Warum sollte nicht der naheliegende Erhalt des Planeten, das große, verbindende Ziel sein? Wieso der Griff nach den Sternen? Zunächst ist klarzustellen, dass der Planetenerhalt und sogar Erhalt des Homo Sapiens selbstverständlich unterliegende, prioritäre Ziele sind. Obwohl diese Ziele jedem denkenden Wesen sicherlich einleuchten, reicht es doch bisher nicht aus, die Menschheit darauf auszurichten. Es ist ein bisschen wie mit gesundem Leben. Jede*r weiß, dass viel Fleisch, Chips und fettige Pizzen ungesund sind. Wir wissen auch dass Alkohol, Zigaretten und Stadtluft ein langes Leben nicht gerade fördern. Jede*r ist sich bewusst, dass Kraft- und Ausdauersport verbunden mit hinreichend Dehnung die Lebensqualität fördert. Kaum eine*r macht es konsequent. Es wäre aber doch – ähnlich wie der Planetenerhalt für die Menschheit – ein naheliegendes Ziel im Leben jedes Einzelnen. Kaum geben wir uns ein Ziel außerhalb des Alltäglichen, Selbstverständlichen vor – nehmen wir als Beispiel einen Marathonlauf in 12 Monaten – fangen die meisten von uns an, gesund zu leben. Von einzelnen Individuen abgesehen, scheint die menschliche Psyche das Selbstverständliche/Vernünftige nicht als motivierendes Ziel zu akzeptieren. Selbst Personen, die mit großer Hingabe an Themen zur Verlängerung des menschlichen Lebens forschen oder sich als Ärzt*innen der Gesundheit des Menschen verschrieben haben, sind in den eigenen Lebensgewohnheiten nicht daran ausgerichtet.

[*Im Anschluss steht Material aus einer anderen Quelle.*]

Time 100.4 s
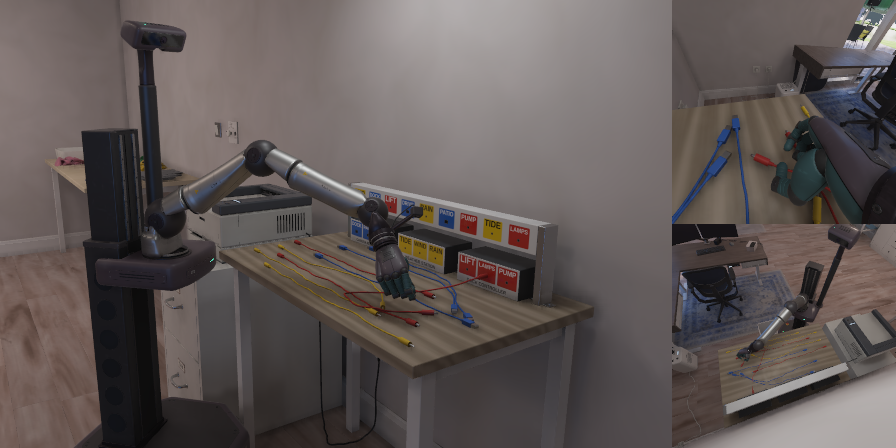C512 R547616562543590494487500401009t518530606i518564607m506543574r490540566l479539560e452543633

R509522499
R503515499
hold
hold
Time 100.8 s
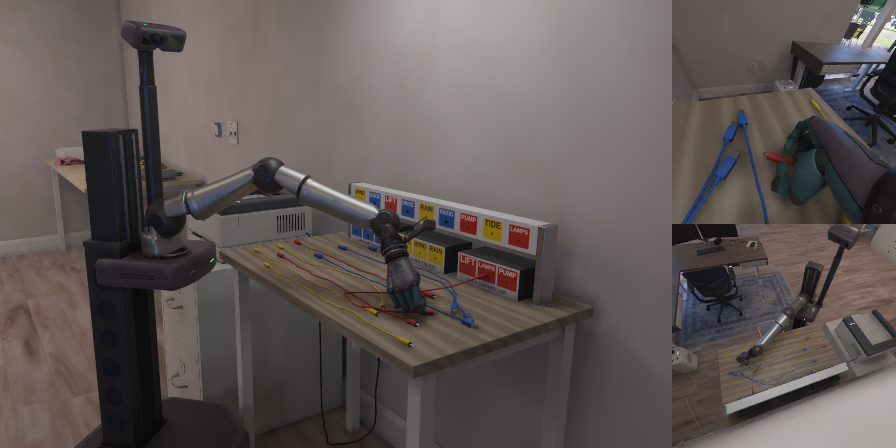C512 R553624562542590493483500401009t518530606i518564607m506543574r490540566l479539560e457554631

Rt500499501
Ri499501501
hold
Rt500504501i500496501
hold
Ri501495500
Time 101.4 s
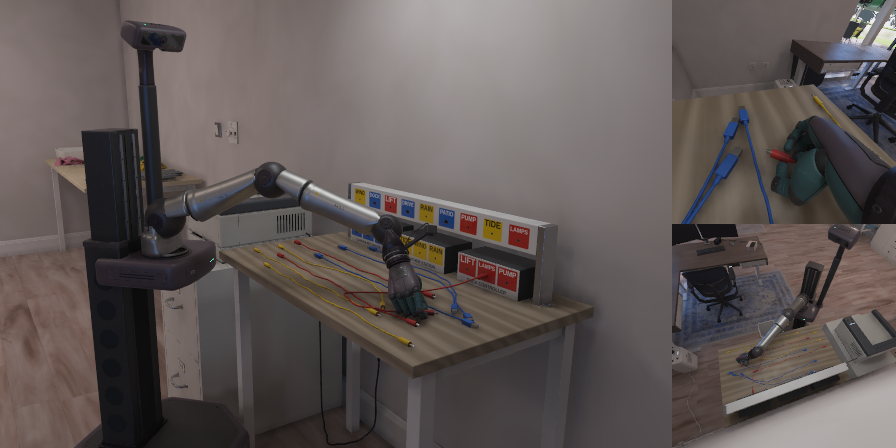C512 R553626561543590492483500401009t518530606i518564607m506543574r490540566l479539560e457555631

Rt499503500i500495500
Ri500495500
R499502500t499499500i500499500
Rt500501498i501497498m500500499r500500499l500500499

Wenn die gleichen Personen Ziele im Außen haben, wie Erfolg bei dem oder der Angebeteten, einem bestimmten Job oder auch nur ein Reisetraum und dafür ein gesunder Lebenswandel hilfreich ist, funktioniert es plötzlich.
Problemlöser
Evolutionär sind wir eben Problemoptimierer. Das Selbstverständliche übt nicht den gleichen Reiz aus. Diese Mechanismen lassen sich von der individuellen Ebene auf das Kollektiv übertragen. Für die Menschheit wäre es deswegen hilfreich, ein Ziel im Außen zu finden, das als Reflex den Planetenerhalt wichtig erscheinen lässt und die Perspektive auf unser Zusammenleben ändert. Weltraumbesiedlung, im Sinne eines erweiterten Wirkkreises für die Menschheit – nicht im Sinne eines Verlassens einer ausgebeuteten Erde – könnte eine solches Ziel sein. Der Umweltschutz und Nachhaltigkeit an sich müssen natürlich weiter beworben werden. Die Anstrengungen müssen hier sogar deutlich erhöht werden. Aber als alleiniges Ziel hat es der Planentenerhalt massenpsychologisch schwer.